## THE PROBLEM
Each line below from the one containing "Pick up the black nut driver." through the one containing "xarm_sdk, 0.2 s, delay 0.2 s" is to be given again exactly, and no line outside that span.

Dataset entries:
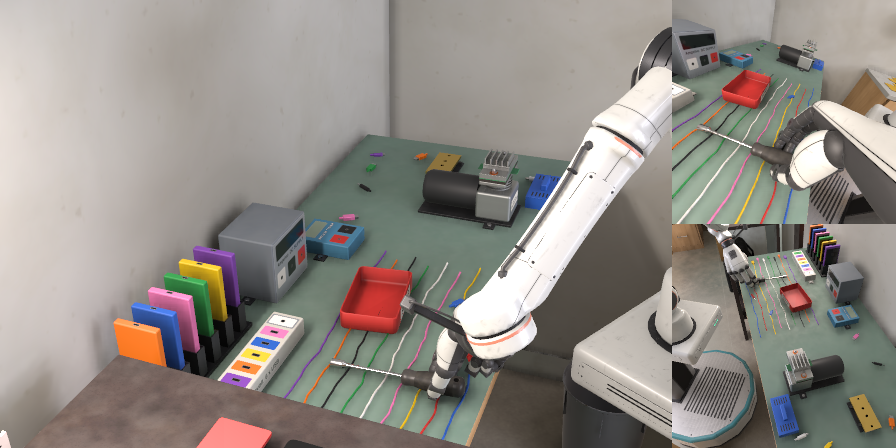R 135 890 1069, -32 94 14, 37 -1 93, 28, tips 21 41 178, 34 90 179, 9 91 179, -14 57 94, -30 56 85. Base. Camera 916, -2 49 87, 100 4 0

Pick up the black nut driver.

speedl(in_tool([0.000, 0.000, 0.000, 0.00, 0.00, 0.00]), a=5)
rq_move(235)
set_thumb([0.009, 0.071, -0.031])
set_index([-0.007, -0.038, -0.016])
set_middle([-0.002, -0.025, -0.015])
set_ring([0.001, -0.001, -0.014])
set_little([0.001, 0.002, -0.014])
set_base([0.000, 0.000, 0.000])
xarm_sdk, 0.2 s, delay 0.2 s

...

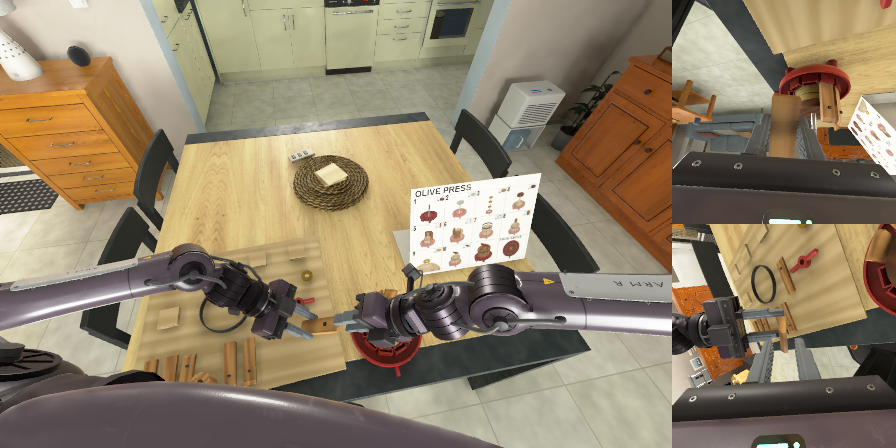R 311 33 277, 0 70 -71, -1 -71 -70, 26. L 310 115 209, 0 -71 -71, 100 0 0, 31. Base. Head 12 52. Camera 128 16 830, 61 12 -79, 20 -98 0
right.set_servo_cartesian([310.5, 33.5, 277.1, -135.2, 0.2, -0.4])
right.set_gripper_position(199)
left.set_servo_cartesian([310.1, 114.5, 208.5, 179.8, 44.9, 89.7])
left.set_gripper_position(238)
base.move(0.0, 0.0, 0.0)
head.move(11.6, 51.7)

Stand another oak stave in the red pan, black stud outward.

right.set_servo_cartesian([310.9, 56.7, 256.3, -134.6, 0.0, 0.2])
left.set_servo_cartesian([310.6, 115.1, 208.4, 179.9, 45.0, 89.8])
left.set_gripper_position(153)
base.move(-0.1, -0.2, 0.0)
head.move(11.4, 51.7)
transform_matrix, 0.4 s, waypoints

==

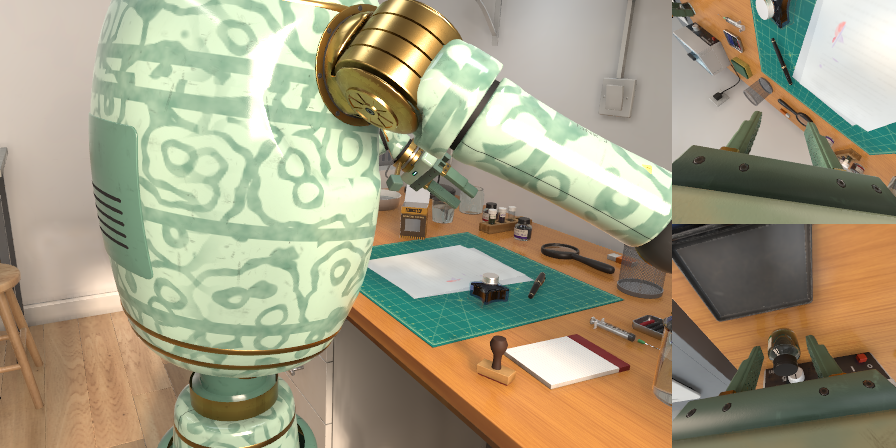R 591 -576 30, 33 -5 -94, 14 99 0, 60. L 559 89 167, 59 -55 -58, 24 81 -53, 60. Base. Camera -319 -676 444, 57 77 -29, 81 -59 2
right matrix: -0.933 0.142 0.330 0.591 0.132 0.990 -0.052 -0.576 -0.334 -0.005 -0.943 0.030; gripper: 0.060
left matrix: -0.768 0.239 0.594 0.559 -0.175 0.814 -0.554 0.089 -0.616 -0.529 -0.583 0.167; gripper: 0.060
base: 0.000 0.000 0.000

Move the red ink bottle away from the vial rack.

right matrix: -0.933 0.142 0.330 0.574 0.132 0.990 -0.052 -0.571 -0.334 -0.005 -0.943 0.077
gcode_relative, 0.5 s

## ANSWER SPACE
Pick up the black nut driver.

speedl(in_tool([0.000, 0.000, 0.000, 0.00, 0.00, 0.00]), a=5)
rq_move(235)
set_thumb([0.009, 0.071, -0.031])
set_index([-0.007, -0.038, -0.016])
set_middle([-0.002, -0.025, -0.015])
set_ring([0.001, -0.001, -0.014])
set_little([0.001, 0.002, -0.014])
set_base([0.000, 0.000, 0.000])
xarm_sdk, 0.2 s, delay 0.2 s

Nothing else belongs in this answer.